There is one constant to the films of Walter Hill, at least in the last ten years, and that is studio tinkering. Never have I seen a filmmaker with such bad luck. Consider these: The roar of "Trespass" was hushed by Universal due to the L.A. riots of 1992. United Artists treated the perplexing "Wild Bill" like it was the plague. Bruce Willis' ego ran the show on "Last Man Standing." And you could write a thick book about the problems Hill faced with the captivating, but sliced apart 2000 sci-fi thriller "Supernova" (a film that Hill eventually took his name off of). Hill's new boxing drama, "Undisputed" (IMDb listing) is another example of the filmmaker up against a studio that obviously wanted something different. Hill is a unique director, but he keeps falling prey to studios that have no interest in something original.

Monroe Hutchen (Wesley Snipes) is serving a long-term prison sentence for a crime of passion that resulted in murder.

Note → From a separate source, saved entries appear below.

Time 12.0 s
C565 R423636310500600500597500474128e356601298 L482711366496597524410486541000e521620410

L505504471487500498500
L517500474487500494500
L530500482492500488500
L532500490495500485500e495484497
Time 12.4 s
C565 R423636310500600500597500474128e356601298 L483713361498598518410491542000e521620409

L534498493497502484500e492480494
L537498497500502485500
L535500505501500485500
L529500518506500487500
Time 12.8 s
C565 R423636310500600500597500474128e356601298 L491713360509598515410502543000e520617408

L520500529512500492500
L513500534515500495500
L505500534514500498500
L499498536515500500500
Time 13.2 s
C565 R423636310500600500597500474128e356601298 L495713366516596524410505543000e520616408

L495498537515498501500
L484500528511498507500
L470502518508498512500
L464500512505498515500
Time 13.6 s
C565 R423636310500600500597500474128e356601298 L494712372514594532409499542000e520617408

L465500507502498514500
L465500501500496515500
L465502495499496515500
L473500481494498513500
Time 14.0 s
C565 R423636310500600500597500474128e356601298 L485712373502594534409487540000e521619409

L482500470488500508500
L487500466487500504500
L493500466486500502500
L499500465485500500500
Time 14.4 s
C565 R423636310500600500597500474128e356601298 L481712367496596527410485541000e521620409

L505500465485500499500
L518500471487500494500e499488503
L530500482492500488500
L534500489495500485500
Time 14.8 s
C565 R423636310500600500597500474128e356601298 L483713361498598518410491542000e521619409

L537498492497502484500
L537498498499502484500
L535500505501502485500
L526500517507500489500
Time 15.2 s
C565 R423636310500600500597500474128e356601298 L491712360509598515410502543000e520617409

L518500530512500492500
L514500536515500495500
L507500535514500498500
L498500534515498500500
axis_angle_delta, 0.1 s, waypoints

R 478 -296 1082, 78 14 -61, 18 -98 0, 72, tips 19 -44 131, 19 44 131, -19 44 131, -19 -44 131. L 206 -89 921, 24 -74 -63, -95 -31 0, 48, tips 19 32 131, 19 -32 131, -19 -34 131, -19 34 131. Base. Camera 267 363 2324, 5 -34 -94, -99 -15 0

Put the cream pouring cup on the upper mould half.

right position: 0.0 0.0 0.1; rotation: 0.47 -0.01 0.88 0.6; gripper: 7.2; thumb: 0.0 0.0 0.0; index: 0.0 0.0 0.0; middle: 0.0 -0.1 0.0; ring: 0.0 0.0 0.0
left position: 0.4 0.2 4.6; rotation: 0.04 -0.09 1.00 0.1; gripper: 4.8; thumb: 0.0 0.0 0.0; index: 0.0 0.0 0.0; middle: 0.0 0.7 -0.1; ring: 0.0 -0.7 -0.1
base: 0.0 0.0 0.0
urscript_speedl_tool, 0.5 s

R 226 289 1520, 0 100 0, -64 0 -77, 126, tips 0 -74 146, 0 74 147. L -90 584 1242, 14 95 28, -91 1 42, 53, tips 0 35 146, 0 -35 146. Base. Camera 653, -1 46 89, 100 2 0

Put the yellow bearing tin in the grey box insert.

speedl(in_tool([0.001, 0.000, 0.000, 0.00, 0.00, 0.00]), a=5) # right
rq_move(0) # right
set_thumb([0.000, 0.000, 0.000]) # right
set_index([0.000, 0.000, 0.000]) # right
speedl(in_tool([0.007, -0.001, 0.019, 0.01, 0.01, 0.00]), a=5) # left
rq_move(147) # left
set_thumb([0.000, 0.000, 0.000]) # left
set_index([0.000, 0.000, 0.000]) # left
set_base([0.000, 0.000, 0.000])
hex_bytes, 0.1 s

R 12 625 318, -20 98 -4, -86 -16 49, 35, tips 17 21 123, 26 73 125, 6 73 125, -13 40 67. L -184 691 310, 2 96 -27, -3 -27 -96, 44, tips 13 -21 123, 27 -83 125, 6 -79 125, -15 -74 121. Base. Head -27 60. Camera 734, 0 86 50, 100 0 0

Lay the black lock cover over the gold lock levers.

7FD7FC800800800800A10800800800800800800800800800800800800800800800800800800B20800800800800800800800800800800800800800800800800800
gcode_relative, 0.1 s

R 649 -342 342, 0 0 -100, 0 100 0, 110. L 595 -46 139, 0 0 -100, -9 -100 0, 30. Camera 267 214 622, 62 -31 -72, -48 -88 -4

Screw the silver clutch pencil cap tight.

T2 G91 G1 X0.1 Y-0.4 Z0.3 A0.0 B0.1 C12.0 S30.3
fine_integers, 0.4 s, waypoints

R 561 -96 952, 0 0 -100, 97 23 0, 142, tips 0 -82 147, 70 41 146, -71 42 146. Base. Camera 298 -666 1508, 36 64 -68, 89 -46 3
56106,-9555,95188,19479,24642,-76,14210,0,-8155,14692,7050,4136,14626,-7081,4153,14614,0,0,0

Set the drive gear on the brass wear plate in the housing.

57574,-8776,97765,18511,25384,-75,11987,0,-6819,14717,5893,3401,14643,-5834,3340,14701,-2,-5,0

His freedom is found in boxing, and he's been the Sweetwater Prison champ for more than ten years, without a single loss. Now comes news that the current heavyweight champion of the world, James "Iceman" Chambers (Ving Rhames), is coming to Sweetwater to serve out his rape sentence. Full of ego and swagger, Iceman soon proclaims himself the champ of the prison, leading the lesser prisoners (including Fisher Stevens, Jon Seda, and Wes Studi) to cower in fear of the massive champ. But when a crafty, elder mobster (Peter Falk) gets the idea to stage a fight between Iceman and Hutchen, the prison comes alive as the countdown to battle between the two gladiators begins.

If anyone knows grit, it's Walter Hill. The man behind the gang drama "The Warriors" and the urban comedy "48 Hrs." is a man who knows street talk and testosterone-influenced situations. On paper, "Undisputed" was probably a story of redemption through boxing. It was likely intended as a critical look at the modern boxing world, a world that would happily allow a convicted felon to be a superstar (the allusions to Mike Tyson are strong throughout the film). But that was before Miramax got their hands on the film and promptly turned it to mush. In its current form, "Undisputed" is a shapeless story, featuring scenes that don't end, but fade out in an effort to keep the film rolling at all costs. There are no characters, just actors trying to hold onto characterizations that have been lost in the mix. What was once a boxing film with a sharp, opinionated mind and vivid soul is now just a tepid boxing film that follows familiar clichéd paths like any random sports film.

What does remain from the ashes of "Undisputed" is the power of Ving Rhames's performance. An actor that I have not always liked, Rhames at last finds a role that will allow his unavoidable braggart persona to flourish. Always the hulk, Rhames now has a chance to use his massive size to full effect, making his Iceman Chambers character as scary as he is real. Going one step beyond a Mike Tyson lampoon, Iceman is all the more terrifying a human because he's not as mentally unstable as Tyson is. He simply chooses this behavior. It's a fantastic performance out of Rhames, made all the better as Wesley Snipes, out of choice or editing, resembles nothing more than wallpaper for his half of the picture.

Since the personality was ripped out of "Undisputed," there isn't a lot to recommend here. As Walter Hill keeps plugging away in the Hollywood studio system, the man does churn out some interesting failures. You can now add "Undisputed" to the top of that heap.